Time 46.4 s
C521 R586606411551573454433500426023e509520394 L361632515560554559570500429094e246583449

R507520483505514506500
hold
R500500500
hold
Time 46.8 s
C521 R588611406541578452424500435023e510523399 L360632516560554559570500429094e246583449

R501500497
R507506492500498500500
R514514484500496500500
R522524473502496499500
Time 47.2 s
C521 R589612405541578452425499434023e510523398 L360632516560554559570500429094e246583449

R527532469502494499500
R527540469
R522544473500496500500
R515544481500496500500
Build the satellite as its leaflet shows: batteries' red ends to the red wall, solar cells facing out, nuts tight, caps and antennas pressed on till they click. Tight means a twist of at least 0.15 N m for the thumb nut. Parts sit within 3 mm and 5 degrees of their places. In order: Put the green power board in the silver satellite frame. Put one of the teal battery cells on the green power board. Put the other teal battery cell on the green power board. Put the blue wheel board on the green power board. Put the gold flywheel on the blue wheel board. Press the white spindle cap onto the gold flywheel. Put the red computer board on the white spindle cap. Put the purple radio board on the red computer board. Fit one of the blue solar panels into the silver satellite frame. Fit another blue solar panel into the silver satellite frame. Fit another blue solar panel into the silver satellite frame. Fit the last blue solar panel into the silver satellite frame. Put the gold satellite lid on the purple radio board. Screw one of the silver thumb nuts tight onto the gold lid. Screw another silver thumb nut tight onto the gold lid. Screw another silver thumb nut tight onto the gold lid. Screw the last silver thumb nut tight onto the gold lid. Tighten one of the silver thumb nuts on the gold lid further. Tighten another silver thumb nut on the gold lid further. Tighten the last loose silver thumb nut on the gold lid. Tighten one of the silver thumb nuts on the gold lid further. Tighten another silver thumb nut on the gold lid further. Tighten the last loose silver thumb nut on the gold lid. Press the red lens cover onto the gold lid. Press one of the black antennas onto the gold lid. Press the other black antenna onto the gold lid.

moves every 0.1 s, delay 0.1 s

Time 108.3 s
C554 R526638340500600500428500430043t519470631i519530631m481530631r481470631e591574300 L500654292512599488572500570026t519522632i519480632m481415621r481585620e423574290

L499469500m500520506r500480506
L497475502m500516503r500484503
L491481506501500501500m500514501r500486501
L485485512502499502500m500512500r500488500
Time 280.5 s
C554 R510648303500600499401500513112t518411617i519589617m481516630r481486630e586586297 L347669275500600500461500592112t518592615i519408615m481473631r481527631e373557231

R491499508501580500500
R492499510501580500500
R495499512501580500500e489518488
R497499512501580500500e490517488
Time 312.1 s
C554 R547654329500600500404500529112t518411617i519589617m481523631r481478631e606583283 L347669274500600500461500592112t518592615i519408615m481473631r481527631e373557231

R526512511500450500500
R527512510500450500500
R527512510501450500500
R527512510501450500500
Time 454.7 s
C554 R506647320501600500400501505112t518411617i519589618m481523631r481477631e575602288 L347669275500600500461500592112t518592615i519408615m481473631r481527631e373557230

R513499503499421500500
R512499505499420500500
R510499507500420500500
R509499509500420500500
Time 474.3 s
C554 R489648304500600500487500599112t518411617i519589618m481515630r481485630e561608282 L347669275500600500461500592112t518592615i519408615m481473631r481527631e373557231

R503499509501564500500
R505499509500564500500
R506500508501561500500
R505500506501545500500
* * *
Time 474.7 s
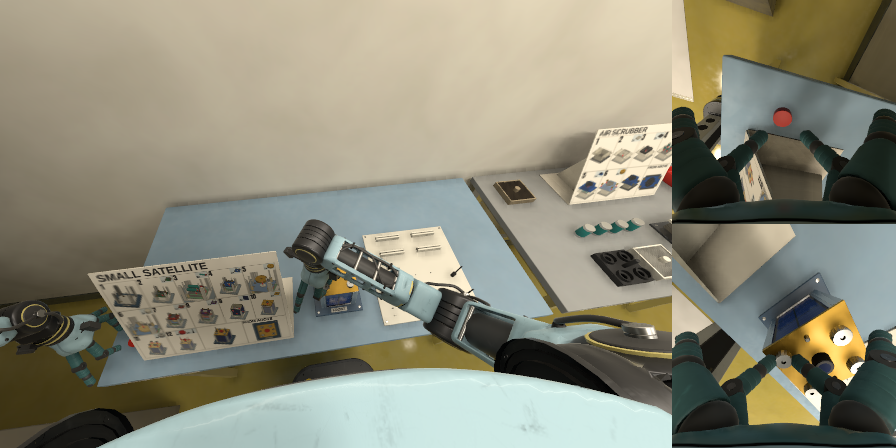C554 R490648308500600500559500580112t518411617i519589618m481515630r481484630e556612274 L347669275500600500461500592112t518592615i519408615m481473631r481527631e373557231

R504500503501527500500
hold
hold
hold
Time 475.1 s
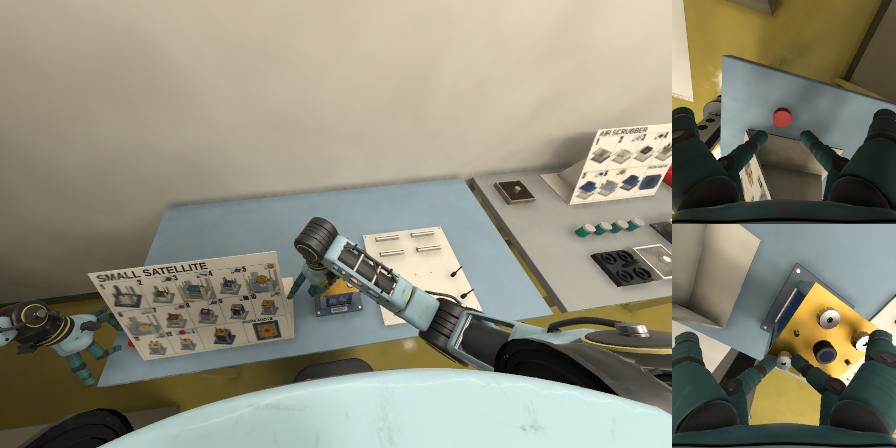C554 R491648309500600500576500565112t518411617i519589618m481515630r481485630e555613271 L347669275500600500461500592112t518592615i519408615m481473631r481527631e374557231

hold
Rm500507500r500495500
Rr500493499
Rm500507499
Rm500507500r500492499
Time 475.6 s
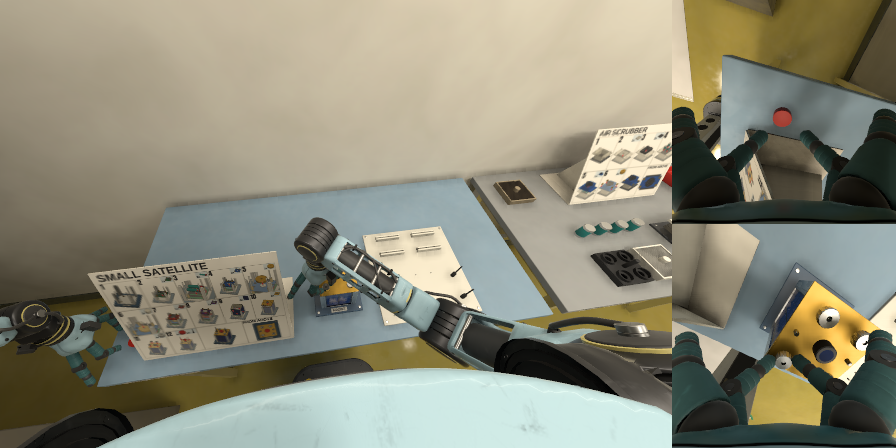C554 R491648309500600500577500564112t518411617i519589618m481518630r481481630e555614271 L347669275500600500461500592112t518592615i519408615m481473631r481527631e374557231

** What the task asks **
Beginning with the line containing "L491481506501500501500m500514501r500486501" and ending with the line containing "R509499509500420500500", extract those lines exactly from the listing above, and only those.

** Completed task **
L491481506501500501500m500514501r500486501
L485485512502499502500m500512500r500488500
Time 280.5 s
C554 R510648303500600499401500513112t518411617i519589617m481516630r481486630e586586297 L347669275500600500461500592112t518592615i519408615m481473631r481527631e373557231

R491499508501580500500
R492499510501580500500
R495499512501580500500e489518488
R497499512501580500500e490517488
Time 312.1 s
C554 R547654329500600500404500529112t518411617i519589617m481523631r481478631e606583283 L347669274500600500461500592112t518592615i519408615m481473631r481527631e373557231

R526512511500450500500
R527512510500450500500
R527512510501450500500
R527512510501450500500
Time 454.7 s
C554 R506647320501600500400501505112t518411617i519589618m481523631r481477631e575602288 L347669275500600500461500592112t518592615i519408615m481473631r481527631e373557230

R513499503499421500500
R512499505499420500500
R510499507500420500500
R509499509500420500500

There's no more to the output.